How to factor the quadratic polynomial $2x^2-5xy-y^2$?

How do I factor this polynomial: $2x^2-5xy-y^2$ ?

EDIT: Your example cannot be factored over the integers, because $25 + 8 = 33$ is not a perfect square. That is, taking $$ a x^2 + b x y + c y^2 = 2 x^2 - 5 x y - y^2, $$ we get $$ a = 2, \; b = -5, \; c = -1, \; \Delta = b^2 - 4 a c = (-5)^2 - 4 \cdot 2 \cdot (-1)= 25 + 8 = 33, $$ and $33$ is nonnegative but is not a square.

ORIGINAL: Either the one-variable function $$ a x^2 + b x + c $$ or the quadratic form $$ a x^2 + b x y + c y^2, $$ with integers $a,b,c,$ factor over the rational numbers if and only if the discriminant $$ \Delta = b^2 - 4 a c $$ is a square.

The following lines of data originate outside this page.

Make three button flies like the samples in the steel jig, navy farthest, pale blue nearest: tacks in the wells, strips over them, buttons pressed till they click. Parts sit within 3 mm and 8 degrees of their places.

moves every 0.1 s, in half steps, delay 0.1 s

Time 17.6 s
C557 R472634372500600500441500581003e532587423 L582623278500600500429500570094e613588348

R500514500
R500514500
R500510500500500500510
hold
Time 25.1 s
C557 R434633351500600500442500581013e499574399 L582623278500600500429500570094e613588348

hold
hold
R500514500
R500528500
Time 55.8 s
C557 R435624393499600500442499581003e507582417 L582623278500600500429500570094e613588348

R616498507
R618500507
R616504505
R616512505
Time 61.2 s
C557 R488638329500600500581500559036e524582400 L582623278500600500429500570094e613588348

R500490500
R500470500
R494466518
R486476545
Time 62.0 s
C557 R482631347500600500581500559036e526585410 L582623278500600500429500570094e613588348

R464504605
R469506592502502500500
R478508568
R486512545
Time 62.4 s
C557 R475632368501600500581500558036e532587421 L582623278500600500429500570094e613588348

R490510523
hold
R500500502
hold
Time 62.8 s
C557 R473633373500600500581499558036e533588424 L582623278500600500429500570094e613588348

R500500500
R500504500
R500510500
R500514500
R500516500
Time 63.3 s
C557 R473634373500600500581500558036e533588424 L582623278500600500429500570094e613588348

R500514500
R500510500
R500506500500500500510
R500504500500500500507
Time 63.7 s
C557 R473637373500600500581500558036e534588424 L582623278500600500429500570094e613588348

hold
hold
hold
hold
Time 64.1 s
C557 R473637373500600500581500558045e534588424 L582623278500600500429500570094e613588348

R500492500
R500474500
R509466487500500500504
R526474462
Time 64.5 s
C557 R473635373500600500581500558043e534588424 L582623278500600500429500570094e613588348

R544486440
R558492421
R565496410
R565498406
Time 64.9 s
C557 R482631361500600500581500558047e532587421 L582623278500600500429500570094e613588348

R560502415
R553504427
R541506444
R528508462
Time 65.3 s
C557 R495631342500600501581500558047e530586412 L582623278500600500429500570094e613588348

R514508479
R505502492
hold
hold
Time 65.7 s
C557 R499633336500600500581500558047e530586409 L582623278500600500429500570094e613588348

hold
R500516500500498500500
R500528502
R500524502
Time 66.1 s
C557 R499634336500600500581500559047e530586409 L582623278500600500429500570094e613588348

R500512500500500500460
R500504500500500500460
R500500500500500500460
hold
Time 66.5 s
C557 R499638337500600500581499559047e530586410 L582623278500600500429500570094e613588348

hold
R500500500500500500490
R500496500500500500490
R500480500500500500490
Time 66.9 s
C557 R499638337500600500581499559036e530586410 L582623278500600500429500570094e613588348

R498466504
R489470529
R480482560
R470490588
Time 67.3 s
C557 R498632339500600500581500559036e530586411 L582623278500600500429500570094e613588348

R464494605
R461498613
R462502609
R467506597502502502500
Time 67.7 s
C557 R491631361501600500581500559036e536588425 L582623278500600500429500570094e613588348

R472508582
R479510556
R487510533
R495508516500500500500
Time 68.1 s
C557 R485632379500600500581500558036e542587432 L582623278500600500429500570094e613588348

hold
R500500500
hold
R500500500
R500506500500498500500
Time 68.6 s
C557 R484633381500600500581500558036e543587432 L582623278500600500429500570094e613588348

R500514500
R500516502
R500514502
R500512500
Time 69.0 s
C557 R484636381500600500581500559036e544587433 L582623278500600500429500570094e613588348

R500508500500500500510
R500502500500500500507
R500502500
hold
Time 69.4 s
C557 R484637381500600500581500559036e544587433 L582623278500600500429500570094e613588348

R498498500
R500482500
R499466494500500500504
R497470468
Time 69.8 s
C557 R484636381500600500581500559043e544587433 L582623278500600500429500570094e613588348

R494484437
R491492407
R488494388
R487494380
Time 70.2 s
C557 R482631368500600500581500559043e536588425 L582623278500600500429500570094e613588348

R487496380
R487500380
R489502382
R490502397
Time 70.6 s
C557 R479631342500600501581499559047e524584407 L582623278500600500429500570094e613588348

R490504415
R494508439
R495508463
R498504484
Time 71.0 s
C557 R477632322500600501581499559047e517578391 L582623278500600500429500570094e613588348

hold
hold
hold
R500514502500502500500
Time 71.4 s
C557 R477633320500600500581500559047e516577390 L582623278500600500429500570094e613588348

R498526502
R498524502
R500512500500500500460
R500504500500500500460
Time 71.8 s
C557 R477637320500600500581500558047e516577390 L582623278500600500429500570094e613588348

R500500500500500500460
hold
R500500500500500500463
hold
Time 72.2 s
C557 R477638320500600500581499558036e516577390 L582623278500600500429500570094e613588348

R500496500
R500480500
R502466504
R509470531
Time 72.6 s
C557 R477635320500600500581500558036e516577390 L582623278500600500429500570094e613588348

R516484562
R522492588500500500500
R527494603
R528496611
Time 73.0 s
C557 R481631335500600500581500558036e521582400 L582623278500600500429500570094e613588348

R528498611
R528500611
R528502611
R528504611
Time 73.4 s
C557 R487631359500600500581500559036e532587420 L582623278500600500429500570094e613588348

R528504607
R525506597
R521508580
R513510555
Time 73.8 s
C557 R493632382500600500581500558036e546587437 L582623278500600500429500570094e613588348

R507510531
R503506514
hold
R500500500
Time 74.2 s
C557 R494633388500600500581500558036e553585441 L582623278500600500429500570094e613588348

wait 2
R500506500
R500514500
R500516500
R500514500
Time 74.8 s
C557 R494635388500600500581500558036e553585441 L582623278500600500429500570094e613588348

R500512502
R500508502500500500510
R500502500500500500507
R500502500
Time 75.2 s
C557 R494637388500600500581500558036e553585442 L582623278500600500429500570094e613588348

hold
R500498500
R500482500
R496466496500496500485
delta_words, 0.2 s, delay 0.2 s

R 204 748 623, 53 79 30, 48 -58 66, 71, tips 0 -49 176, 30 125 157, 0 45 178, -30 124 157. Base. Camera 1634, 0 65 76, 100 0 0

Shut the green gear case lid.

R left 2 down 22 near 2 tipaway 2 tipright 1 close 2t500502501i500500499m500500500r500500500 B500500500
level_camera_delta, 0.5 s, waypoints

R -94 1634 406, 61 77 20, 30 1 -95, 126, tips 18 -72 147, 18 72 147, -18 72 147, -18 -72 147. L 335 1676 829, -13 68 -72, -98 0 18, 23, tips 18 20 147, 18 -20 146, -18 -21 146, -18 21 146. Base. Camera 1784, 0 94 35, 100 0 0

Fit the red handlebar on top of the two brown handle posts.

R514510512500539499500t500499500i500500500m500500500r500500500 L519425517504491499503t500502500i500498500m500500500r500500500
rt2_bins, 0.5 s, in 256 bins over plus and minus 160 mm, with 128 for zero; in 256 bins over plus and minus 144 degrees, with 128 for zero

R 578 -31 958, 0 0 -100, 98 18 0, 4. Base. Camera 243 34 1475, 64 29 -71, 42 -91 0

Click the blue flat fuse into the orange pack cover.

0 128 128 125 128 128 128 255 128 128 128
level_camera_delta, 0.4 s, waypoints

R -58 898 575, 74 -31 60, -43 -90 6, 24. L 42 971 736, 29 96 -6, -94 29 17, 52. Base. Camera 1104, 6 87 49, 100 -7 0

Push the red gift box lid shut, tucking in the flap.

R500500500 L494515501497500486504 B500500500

You are familiar with this because of the quadratic formula $$ \frac{-b \pm \sqrt \Delta}{2a} $$ which gives the roots $x$ for $ a x^2 + b x + c =0. $

Only a little changes when inserting the letter $y,$ giving $ a x^2 + b x y + c y^2. $ First, if both $a,c$ are $0,$ then we have $bxy$ which is already factored. So, let me show the traditional case, when $a \neq 0.$ Also let $$ \Delta = \delta^2, $$ say with integer $\delta \geq 0.$

$$ a x^2 + b x y + c y^2 = \frac{1}{4a} \left( 4 a^2 x^2 + 4 a b x y + 4 a c y^2 \right) $$ $$ = \frac{1}{4a} \left( 4 a^2 x^2 + 4 a b x y + b^2 y^2 - b^2 y^2 + 4 a c y^2 \right) $$ $$ = \frac{1}{4a} \left( 4 a^2 x^2 + 4 a b x y + b^2 y^2 - (b^2 y^2 - 4 a c y^2) \right) $$ $$ = \frac{1}{4a} \left( 4 a^2 x^2 + 4 a b x y + b^2 y^2 - (b^2 - 4 a c ) y^2 \right) $$ $$ = \frac{1}{4a} \left( 4 a^2 x^2 + 4 a b x y + b^2 y^2 - \Delta y^2 \right) $$ $$ = \frac{1}{4a} \left( (2ax+by)^2 - \Delta y^2 \right) $$ $$ = \frac{1}{4a} \left( (2ax+by)^2 - \delta^2 y^2 \right) $$ $$ = \frac{1}{4a} \left( \; (2ax+by + \delta y) \; (2ax+by - \delta y) \; \right) $$ $$ = \frac{1}{4a} \left( \; (2ax+ (b + \delta) y) \; (2ax+ (b - \delta) y) \; \right) $$ Now, either $b,\delta$ are both even or both odd. Either way, we may absorb a factor of $4$ into $$ = \frac{1}{a} \left( \; (ax+ \frac{(b + \delta)}{2} y) \; (ax+ \frac{(b - \delta)}{2} y) \; \right) $$ Finally, since $$ \frac{(b + \delta)}{2} \frac{(b - \delta)}{2} = \frac{b^2 - \Delta}{4} = ac $$ is divisible by $a,$ by unique factorization we may write $$a = a_1 a_2$$ with $a_1$ dividing the first fraction and $a_2$ the second, thus finally getting $$ a x^2 + b x y + c y^2 = \; \left(a_2x+ \left( \frac{b + \delta}{2a_1} \right) y \right) \; \; \left(a_1x+ \left( \frac{b - \delta}{2a_2} \right) y \right) \; $$ in integers.

NOTE, October 3, 2013: we may simply take $$ a_1 = \gcd \left( a, \frac{(b + \delta)}{2} \right) ; \; \; \; \; \; a_2 = \frac{a}{a_1} $$ without paying attention to any prime factorizations.

How would you factor it if the $y$ weren't there? Just drop the $y$s from the relevant terms to get $2x^2-5x-1$, factor that into the form $2(x-a)(x+b)$, then you'll readjoin the $y$ to get $2(x-ay)(x+by)$. You'll find it gives just what you wanted.

Edit: As Michael points out, $a,b$ will not be integers. The quadratic formula will let you find the zeroes of $2x^2-5x-1$, and you can use that to factor.